Dieci giorni prima del suo trentaduesimo compleanno si ritrova come d’incanto nella finale del torneo che tutti gli inglesi agognano fin da bambini e lo fa battendo in una tesissima semifinale la numero 1 del mondo, nonché campionessa uscente, la fidanzatina d’America Chris Evert. La Wade non è certo una novellina in fatto di tornei maggiori: a questo punto della sua carriera ha già vinto due Slam in singolare (Us Open ’68 e Australian Open ’72) oltre ai 4 in coppia fissa con Margaret Smith Court. Sono ormai 16 anni che solca questi campi e finalmente approda all’atto conclusivo, quando l’1 luglio 1977 va in scena la prima finale tra over 30 dal 1913. La sua rivale è la coetanea olandese Betty Stöve, che quell’anno non riesce proprio a incontrare i favori della santa erbetta londinese: raggiunge tutte e tre le finali (oltre al singolare, nel doppio femminile con Martina Navratilova e nel doppio misto con Frew McMillan) senza riuscire a vincerne nemmeno una. Anche se inizialmente la sorte gira a favore dell’olandese, che vince il primo set per 6-4 e costringe la Wade ad una insidiosa rimonta. Sostenuta dal pubblico e da un Royal Box particolarmente nutrito per l’occasione, la tennista britannica porta al successo una nazione con il punteggio di 4-6, 6-3, 6-1.
Nella sua lunga carriera mancano solo due gioie: la vetta del ranking (sarà numero 2 nel 1975 ma numero 1 in doppio) e il Roland Garros, dove in solitaria non andrà mai oltre i quarti di finale. Può meritatamente consolarsi con 55 titoli conquistati solo in singolare e con il fregio di Ufficiale dell’Impero Britannico, di cui viene insignita poco dopo il suo ritiro ufficiale nel 1986, a 41 anni. È una donna forte, spigliata ed energica Virginia, che non si ferma nemmeno dopo aver appeso la racchetta al chiodo: nel 1982 è la prima donna ad essere eletta nel comitato di Wimbledon e nel 1989 entra anche nella International Tennis Hall of Fame di Newport. Comincia l’attività di commentatrice e opinionista a carriera ancora in corso, lavoro che svolge attualmente per la BBC ed Eurosport.

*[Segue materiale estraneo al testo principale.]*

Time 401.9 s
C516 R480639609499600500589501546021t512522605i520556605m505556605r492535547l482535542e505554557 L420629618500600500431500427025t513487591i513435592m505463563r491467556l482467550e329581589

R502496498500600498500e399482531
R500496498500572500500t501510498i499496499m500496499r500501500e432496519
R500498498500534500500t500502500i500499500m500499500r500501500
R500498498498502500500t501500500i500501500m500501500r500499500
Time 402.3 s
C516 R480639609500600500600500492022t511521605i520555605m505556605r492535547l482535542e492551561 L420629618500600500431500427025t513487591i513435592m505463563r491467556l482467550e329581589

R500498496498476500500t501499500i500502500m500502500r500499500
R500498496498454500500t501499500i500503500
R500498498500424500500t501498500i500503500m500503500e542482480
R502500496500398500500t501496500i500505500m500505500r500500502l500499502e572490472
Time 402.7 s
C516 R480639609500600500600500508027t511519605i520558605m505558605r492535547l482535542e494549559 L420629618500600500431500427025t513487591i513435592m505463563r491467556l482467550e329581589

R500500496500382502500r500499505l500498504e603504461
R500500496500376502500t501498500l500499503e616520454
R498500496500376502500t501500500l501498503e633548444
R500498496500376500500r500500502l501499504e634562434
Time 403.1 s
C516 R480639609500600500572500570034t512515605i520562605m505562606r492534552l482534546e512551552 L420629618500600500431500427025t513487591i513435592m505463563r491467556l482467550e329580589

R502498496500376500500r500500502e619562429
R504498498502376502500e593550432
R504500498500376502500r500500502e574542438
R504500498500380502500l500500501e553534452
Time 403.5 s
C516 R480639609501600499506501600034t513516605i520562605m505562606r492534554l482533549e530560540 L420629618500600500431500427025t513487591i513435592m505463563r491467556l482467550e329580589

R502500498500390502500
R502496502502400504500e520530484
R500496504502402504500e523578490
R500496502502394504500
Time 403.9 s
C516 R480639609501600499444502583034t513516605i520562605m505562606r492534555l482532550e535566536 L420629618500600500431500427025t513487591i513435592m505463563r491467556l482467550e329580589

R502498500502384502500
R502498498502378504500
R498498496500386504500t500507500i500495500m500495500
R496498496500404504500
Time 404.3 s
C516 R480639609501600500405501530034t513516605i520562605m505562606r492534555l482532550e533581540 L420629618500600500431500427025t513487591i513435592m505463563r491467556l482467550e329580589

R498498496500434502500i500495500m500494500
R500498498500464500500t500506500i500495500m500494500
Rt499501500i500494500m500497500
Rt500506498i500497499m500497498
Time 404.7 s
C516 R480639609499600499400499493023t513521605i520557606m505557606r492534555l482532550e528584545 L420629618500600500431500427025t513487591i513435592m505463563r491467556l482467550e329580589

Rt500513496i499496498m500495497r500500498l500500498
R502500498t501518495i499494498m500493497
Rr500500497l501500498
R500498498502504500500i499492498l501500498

Irriverente, schietta e senza peli sulla lingua come solo i più irriducibili inglesi sanno essere, non si risparmia nemmeno nei confronti del beniamino inglese per eccellenza, Andy Murray. Nel 2012 la Wade ha l’ardire di definirlo una “drama queen” per il suo comportamento lacrimevole durante il match al Roland Garros contro Nieminem, quando Murray minacciando un imminente ritiro vinse poi al quarto set. Due anni dopo, quando lo scozzese sceglie Amelie Mauresmo come nuovo coach al posto del robotico Ivan Lendl, la Wade proclama ampiamente la sua perplessità nei confronti di una donna troppo fragile per consigliare il giovane campione, tanto da confessare placidamente di non aver creduto inizialmente alla notizia avendola scambiata per uno scherzo. Anche il tennis femminile preso nella sua totalità non passa indenne alle critiche della Wade, tacciato com’è di sola forza bruta e automatismi sterili che non celano dietro la racchetta la benché minima personalità umana.
Così, dall’alto della tribuna d’onore di Wimbledon, Virginia Wade trascorrerà il suo 70esimo compleanno in qualità di ultima tennista britannica ad aver stretto tra le mani il Rosewater Dish. Non è ancora venuto il momento di abdicare, per questa indomita matrona del tennis.